One notable avenue of investigation is the link between MS development and the contraction of the Epstein-Barr virus (EBV). This virus is mostly found amongst teenagers and young adults, causing a range of symptoms including extreme fatigue, fever, and headaches.
Early symptoms of MS, signalling gradual demyelination (destruction of myelin), can begin long before the condition is officially diagnosed. These include an abnormal feeling or pain in the arms, legs, trunk or face, loss of strength or dexterity in a leg or hand and problems with vision.
Between the two main branches, PPMS tends to affect the day-to-day functioning of the body more so than RRMS. With further progression, both branches display more of the same symptoms, including vision problems, muscle weakness, balance issues, numbness and prickling feelings in hands, legs and other areas, difficulties thinking clearly and evident fatigue.

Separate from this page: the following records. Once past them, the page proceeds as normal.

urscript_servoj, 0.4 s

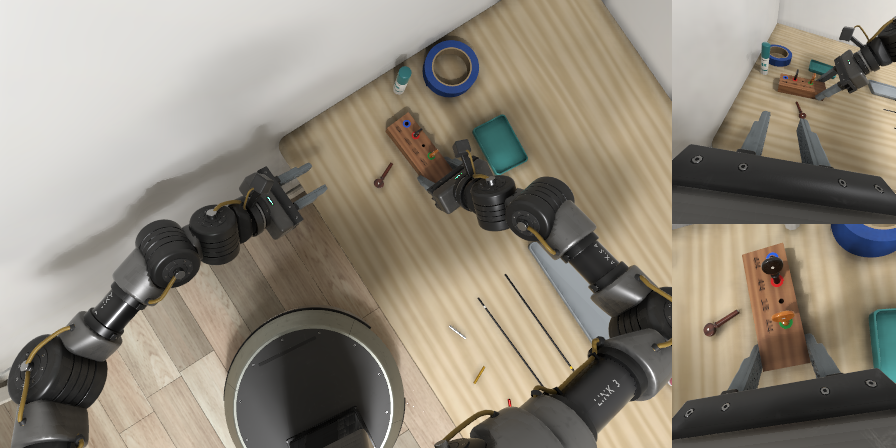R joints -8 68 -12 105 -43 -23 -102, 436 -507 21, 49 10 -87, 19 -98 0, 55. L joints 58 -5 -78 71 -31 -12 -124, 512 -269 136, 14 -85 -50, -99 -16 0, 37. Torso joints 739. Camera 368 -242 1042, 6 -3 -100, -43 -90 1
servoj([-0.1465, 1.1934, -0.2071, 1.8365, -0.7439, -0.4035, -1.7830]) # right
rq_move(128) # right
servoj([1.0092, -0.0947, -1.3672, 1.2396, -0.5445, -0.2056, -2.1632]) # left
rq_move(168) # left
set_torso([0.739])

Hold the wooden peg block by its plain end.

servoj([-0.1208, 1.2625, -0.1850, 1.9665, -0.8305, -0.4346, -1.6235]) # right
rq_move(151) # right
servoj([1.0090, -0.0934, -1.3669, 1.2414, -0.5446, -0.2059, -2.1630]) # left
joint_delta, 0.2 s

When diagnosing the different types of MS, there is a disparity in the identifying criteria. For PPMS, due to its fairly gradual progression, it takes, on average, two to three years longer to diagnose than RRMS.
For a confirmed diagnosis of PPMS, there must be one year of disease progression (worsening without remission) and two from the following: a typical MS lesion on the brain; two or more similar lesions in the spinal cord; and evidence of immune system activity in the CNS found in spinal fluid.

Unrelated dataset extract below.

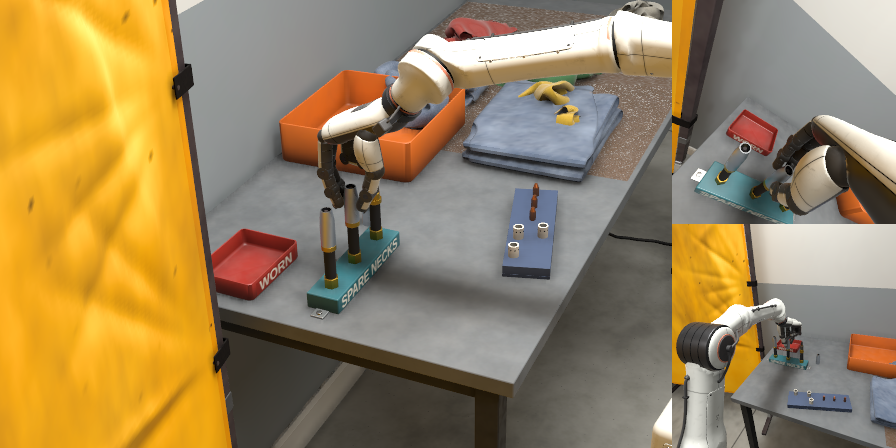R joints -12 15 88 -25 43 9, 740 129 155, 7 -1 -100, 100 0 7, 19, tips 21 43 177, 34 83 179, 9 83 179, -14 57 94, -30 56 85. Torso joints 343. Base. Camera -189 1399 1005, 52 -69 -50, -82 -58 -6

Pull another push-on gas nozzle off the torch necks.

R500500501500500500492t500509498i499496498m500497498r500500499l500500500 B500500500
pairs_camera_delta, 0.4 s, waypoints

However, with RRMS, there only has to be evidence of two separate areas of damage in the CNS from different points in time, combined with a symptom history, neurological examination and elimination of other possibilities. Due to the fact that there is currently no cure for MS, the only form of treatment is targeting the wide range of symptom presentations as no single treatment is universally effective. Corticosteroids (a type of steroids) are commonly used for acute attacks, suppressing the immune system and providing short-term relief of immediate symptoms. These are not, however, used in the long term due to the wide variety of side effects experienced such as thinned skin that bruises easily, increased risk of infections and high blood pressure.

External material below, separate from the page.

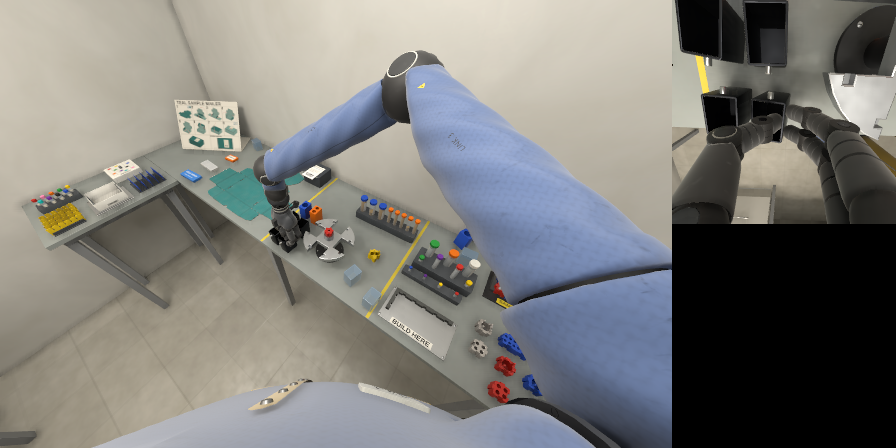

Current experimental treatments are now targeting the behaviour of immune cells to prevent attacks on myelin. This has been proven to be most effective for relapsing MS where immune attacks are the common cause of symptoms. The prescribing of Ocrelizumab is a separate treatment that targets white blood cells and prevents them from attacking myelin. This was only recently approved for prescription on the NHS in May 2019. Generally, in terms of treatment the more the MS progresses, the less effective treatments prove at symptom alleviation.
Around 85% of all diagnosed MS patients have the relapsing form, whereas only 10% have the progressive form. There are also distinct differences in the age of onset; with PPMS diagnosis typically occurring in those in their 40s and 50s, compared to those in their 20s and 30s diagnosed with RRMS. In terms of prognosis, MS reduces life expectancy on average by 7 to 14 years. Between the two main branches, patients with progressive MS have a higher mortality rate than those with the relapsing form. Those that suffer from the relapsing form of the condition may go on to develop a progressive type of the condition, known as Secondary Progressive MS (SPMS).
Although not considered a fatal disease, MS is still chronic and incurable with nearly three million people living with the condition worldwide every day.